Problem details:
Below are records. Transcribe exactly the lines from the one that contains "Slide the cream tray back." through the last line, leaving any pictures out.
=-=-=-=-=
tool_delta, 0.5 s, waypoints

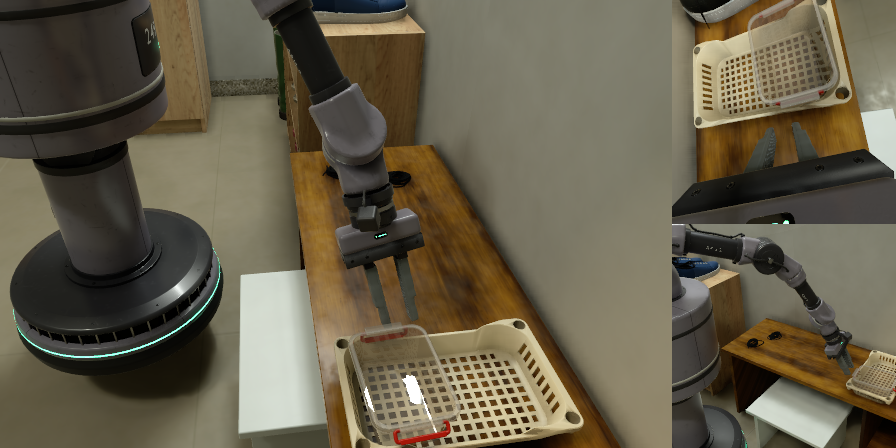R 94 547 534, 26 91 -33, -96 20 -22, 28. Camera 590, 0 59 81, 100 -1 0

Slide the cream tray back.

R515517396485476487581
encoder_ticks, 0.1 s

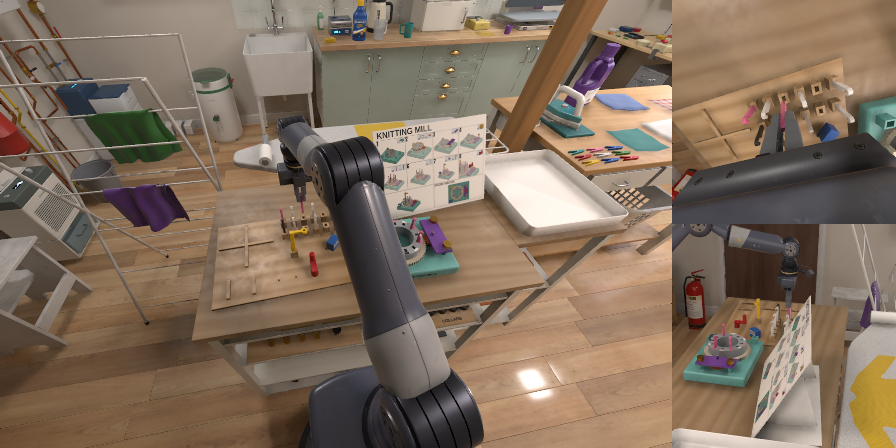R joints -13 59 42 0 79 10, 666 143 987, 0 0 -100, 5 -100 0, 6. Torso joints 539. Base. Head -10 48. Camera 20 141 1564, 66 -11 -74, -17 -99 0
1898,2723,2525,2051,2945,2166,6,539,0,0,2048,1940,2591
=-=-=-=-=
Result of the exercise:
Slide the cream tray back.

R515517396485476487581
encoder_ticks, 0.1 s

R joints -13 59 42 0 79 10, 666 143 987, 0 0 -100, 5 -100 0, 6. Torso joints 539. Base. Head -10 48. Camera 20 141 1564, 66 -11 -74, -17 -99 0
1898,2723,2525,2051,2945,2166,6,539,0,0,2048,1940,2591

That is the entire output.